Occore una precisazione: benché la banca non debba avvisare il ricorrente per evitargli conseguenze, la legge pone un obbligo simile al portatore del titolo: "Il portatore deve dare avviso al proprio girante ed al traente del mancato pagamento entro i quattro giorni feriali successivi al giorno del protesto o della dichiarazione equivalente [...]" (Art. 48, 1736/1933).

Denunciare lo smarrimento per non pagare l'assegno - Nei casi più gravi l'emissione dell'assegno può degenerare fino a configurare un reato.
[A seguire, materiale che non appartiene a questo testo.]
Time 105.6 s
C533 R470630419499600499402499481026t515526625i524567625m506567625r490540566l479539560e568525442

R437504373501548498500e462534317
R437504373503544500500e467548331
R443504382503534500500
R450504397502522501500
Secondo il Giudice per le Indagini preliminari di La Spezia, "integrano il delitto di calunnia sia la falsa denuncia di smarrimento di un assegno bancario in precedenza già negoziato, proposta per impedire la riscossione dello stesso o il protesto per difetto di provvista, sia la falsa denuncia di smarrimento di assegni bancari, presentata da un soggetto dopo averli consegnati ad altra persona in pagamento di un'obbligazione, denuncia che preceda la negoziazione dei titoli." (Ufficio GIP La Spezia, 23/05/2014, n. 176).
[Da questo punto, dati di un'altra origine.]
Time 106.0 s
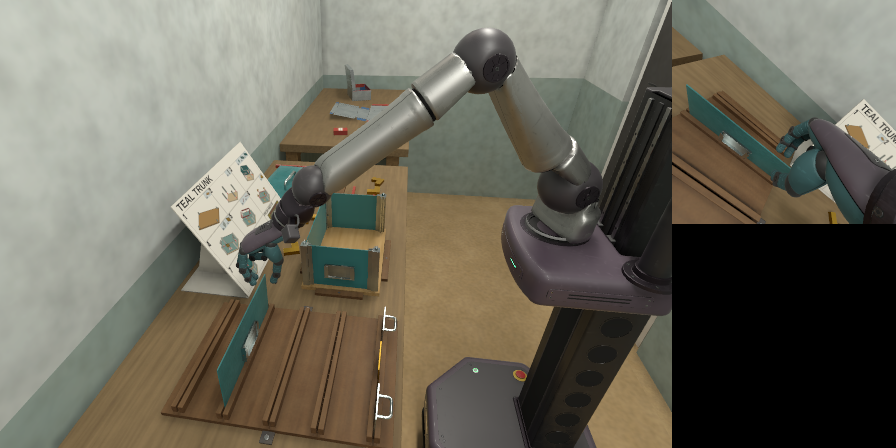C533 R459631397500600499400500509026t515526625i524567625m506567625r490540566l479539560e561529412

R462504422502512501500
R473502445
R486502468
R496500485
Solo l'illegittimità del protesto non basta per il risarcimento - In tema di risarcimento del danno da protesto di assegno bancario, la semplice illegittimità del protesto, pur costituendo un indizio in ordine all'esistenza di un danno alla reputazione, non è di per sè sufficiente al risarcimento, essendo necessarie la gravità della lesione e la non futilità del danno, da provarsi anche mediante presunzioni semplici, oltre alla mancanza di un'efficace rettifica, fermo restando l'onere del danneggiato di allegare gli elementi di fatto dai quali possa desumersi l'esistenza e l'entità del pregiudizio, come la lesione di un diritto della persona, sotto il profilo dell'onore e della reputazione, o la lesione della vita di relazione o della salute. (In applicazione del suddetto principio, la S.C. ha confermato la sentenza di merito che aveva ritenuto il danno non provato, attesa la pubblicazione sul bollettino con la causale "firma contestata" e l'annotazione che la firma fosse risultata "apocrifa"). (Cassazione civile, sez. I, 11/10/2013,  n. 23194).

Note e Riferimenti bibliografici

(1) Art. 55, R.D. 1736/1933 e art. 3, comma 2, della L. 386/90
(2) Quaderni di Ricerca Giuridica, n. 59, di Marco Mancini, Vincenza Profeta e Nicola De Giorgi, Banca d'Italia, 2007.